Karen Pittman loves being a mom, but says ‘motherhood is a little overrated’
Karen Pittman opens up about the pressure placed on women to become mothers and why fulfillment doesn’t have to come
Karen Pittman opens up about the pressure placed on women to become mothers and why fulfillment doesn’t have to come from raising children.
Actress Karen Pittman is challenging long-held ideas about what it means to be a fulfilled woman.

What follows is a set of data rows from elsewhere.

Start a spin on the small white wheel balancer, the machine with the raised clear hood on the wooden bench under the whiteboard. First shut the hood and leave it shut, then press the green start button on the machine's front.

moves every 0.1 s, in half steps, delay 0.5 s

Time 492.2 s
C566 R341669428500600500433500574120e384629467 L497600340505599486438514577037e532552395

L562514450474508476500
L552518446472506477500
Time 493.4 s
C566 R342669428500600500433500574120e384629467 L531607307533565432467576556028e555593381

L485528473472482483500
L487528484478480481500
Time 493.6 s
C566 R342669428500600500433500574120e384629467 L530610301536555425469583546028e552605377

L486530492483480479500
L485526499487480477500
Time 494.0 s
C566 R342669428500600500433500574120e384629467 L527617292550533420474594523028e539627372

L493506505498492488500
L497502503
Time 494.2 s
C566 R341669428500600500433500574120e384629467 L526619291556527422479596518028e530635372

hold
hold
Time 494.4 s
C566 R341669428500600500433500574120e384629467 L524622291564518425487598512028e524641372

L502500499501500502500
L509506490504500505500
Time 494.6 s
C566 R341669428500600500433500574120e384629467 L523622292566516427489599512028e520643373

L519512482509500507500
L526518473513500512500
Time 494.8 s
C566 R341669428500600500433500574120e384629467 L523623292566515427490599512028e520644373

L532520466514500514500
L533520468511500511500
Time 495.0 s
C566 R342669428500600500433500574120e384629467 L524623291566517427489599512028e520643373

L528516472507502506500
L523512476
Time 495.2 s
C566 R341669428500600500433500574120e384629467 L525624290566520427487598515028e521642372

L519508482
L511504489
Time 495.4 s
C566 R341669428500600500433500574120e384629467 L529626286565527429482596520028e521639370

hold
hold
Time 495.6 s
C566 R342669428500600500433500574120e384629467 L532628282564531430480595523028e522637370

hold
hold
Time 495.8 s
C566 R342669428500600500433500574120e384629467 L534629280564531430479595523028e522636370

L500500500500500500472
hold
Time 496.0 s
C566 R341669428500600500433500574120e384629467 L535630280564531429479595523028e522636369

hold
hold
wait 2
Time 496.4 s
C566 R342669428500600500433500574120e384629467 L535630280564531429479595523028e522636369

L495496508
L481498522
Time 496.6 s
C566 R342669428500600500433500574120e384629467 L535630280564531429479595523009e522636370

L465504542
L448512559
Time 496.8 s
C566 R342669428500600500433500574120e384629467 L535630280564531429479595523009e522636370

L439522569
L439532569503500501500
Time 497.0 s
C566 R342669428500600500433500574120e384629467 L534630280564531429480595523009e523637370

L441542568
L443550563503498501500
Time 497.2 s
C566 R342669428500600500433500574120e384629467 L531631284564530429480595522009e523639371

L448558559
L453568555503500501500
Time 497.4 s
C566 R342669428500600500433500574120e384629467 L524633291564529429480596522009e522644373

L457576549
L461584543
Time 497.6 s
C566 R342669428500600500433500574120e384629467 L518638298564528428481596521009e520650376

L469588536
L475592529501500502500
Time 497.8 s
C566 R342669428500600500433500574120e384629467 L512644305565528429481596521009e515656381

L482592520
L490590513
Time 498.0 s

During a recent episode of “Keep It Positive, Sweetie,” the “Forever” star sat down with host Crystal Renee Hayslett for a candid and refreshingly honest conversation about womanhood, motherhood, and the myths that surround both. And she didn’t hold back, reflecting on a comment she made in a 2022 interview with Scary Mommy.
“It’s really hard to have that conversation, amongst women, where we actually say, ‘Hey, guess what? Motherhood is actually a little overrated,’” she told the publication at the time. Fast forward, three years later, the actress stands by her statement.
“I think that we as women are sold that being a mother is the ultimate experience, maybe behind being a wife,” Pittman explained to the podcast host. “And I’ve had both experiences, and I strongly disagree. There are women in the world who don’t have children, and I wouldn’t say they’re missing out.”
It’s the kind of perspective that feels almost radical in a culture that still measures a woman’s worth by her relationship or reproductive status. However, for Pittman, best known for her roles in “The Morning Show” and “Forever,” modern womanhood is defined by so much more.
“There are so many areas where you can nurture and support and love and care in the same way that I do for my children,” she continued. “And the number one [way] that women can do [that] is to raise themselves up, to support themselves — to, you know, be their own mother and their own father in many ways.”
Now, that’s not to say Pittman doesn’t value motherhood. The actress, who shares two children, Jake and Lena, and may soon take on the role of stepmother to her partner Ade Richardson’s children, said raising her kids has been rewarding and humbling. “I did really need children to grow up,” she said. “I remember being a young girl wanting children, even more than I wanted a husband.”
But she cautioned against the kind of societal and internal pressure that can lead women to make life-altering decisions out of fear or obligation.
Acknowledging the physical and emotional demands of motherhood, she said: “Physically having a child, I think, is very, very difficult, and raising children is next level.”
“Maybe you don’t need to freeze your eggs, maybe you don’t need to stay with that guy because you really do want to have kids, and you feel like that biological clock is ticking,” she added, noting the various ways women can be mothers in this world without having biological children. “There are so many children that need love and support. You know, if you’re not able to biologically have a child, it’s not as if you can’t have a child in your life.”
Still, Pittman admits her maternal instincts run deep. She laughed about how her kids tease her for her reaction to crying babies in public. “If I hear a baby crying, my kids know they’re like ‘get that crying baby away from my mother because she hates a crying baby,’” Pittman joked explaining how her nerves kick in and her first response is “Let me fix that baby. I can take care of that baby [it happens everywhere] on the train, on a plane, in a restaurant. That’s my special power.”
For Pittman, motherhood isn’t something to reject or overly revere. It’s just one of many ways women can express love, care and purpose. However, just as becoming a mother can alter your body and perspective, she stressed how it can alter your relationship.
“I love that we’re talking about this because it’s such a real conversation,” she said. “There’s the pressure the world puts on you to be a mother and a wife, and then the pressure that happens when you’re actually in a relationship, where you really want to live in that space. A relationship changes so much when a child enters it. So you really do want to be thoughtful, intentional. Because it’s going to change the entire dynamic of how you live with that person, how you see them.”